La métocine semble avoir gagné en popularité très récemment, reconnue comme analogue des champignons magiques et achetée plus facilement en ligne que bien d'autres drogues.

Bibliographie

Sources et références

  • Kjellgren, A., & Soussan, C. (2011). Heaven and Hell — A Phenomenological Study of Recreational Use of 4-HO-MET in Sweden. Journal of Psychoactive Drugs, 43(3), 211-219.
    DOI: 10.1080/02791072.2011.605699
  • Täljemark, J., & Johansson, B. A. (2012). Drug-induced acute psychosis in an adolescent first-time user of 4-HO-MET. European Child & Adolescent Psychiatry, 21, 527-528.
    DOI: 10.1007/s00787-012-0282-9
  • Shulgin, A., & Shulgin, A. (1997). TiHKAL: The Continuation (Tryptamines I Have Known and Loved).

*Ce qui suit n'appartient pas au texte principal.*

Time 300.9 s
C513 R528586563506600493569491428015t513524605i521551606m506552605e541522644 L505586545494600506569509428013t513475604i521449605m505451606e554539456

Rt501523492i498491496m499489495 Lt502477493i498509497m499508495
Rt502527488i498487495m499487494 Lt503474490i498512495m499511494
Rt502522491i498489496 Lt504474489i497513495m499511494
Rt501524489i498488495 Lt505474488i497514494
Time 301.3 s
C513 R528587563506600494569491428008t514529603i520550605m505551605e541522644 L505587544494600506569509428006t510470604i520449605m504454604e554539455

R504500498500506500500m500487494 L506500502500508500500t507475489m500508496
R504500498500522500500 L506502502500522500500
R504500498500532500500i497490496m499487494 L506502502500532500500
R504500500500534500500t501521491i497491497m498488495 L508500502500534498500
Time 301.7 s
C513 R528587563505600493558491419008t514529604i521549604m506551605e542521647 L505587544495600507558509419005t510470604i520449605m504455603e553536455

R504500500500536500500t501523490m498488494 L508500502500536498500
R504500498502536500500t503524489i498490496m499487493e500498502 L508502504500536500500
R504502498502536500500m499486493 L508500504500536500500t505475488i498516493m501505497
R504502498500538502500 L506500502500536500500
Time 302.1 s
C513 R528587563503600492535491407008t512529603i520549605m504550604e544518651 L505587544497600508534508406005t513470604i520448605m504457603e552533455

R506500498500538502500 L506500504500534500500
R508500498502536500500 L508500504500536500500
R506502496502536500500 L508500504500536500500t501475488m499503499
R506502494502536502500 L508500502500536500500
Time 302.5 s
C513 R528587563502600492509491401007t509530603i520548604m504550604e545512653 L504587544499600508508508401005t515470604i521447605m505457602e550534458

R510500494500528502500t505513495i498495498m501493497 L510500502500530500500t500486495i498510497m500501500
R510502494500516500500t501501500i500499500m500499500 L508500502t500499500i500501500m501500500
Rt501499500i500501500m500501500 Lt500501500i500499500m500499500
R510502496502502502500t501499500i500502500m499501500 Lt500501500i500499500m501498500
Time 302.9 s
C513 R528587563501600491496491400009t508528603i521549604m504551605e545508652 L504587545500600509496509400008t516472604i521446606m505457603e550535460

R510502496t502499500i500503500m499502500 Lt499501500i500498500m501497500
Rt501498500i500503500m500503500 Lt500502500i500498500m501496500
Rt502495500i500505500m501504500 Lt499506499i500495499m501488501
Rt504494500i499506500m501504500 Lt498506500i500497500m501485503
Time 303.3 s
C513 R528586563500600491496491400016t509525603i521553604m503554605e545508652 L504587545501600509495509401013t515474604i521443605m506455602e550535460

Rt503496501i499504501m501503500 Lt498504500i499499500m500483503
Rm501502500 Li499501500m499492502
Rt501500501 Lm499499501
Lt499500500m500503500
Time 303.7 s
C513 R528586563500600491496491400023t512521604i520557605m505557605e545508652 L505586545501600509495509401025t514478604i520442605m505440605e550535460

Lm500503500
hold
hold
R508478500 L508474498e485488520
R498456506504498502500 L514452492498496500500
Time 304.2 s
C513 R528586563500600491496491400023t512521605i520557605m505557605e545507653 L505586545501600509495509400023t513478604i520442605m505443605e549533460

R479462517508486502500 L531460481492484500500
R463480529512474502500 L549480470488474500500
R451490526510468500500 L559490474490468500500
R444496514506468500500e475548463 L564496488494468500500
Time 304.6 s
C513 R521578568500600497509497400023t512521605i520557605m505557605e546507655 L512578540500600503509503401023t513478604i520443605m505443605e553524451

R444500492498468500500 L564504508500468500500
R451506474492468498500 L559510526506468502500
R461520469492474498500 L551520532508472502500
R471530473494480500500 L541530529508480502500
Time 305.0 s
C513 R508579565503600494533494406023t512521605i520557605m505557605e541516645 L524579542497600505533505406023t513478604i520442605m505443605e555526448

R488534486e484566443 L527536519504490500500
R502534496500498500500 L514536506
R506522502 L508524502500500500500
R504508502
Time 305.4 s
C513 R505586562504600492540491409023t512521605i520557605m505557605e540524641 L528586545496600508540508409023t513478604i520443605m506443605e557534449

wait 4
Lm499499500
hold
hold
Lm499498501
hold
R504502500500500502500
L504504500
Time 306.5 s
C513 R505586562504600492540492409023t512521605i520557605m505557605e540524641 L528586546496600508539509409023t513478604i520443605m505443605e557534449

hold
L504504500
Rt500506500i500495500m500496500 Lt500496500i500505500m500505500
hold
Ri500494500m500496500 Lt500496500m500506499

Transform Press.

Études scientifiques

  • Kozell, L. B., et al. (2023). Pharmacologic activity of substituted tryptamines at 5-HT2A, 5-HT2C, 5-HT1A receptors and the serotonin transporter. Journal of Pharmacology and Experimental Therapeutics, 385(1), 62-75.
    DOI: 10.1124/jpet.122.001454
  • Klein, A. K., et al. (2021). Investigation of the structure-activity relationships of psilocybin analogues. ACS Pharmacology & Translational Science, 4(2), 533-542.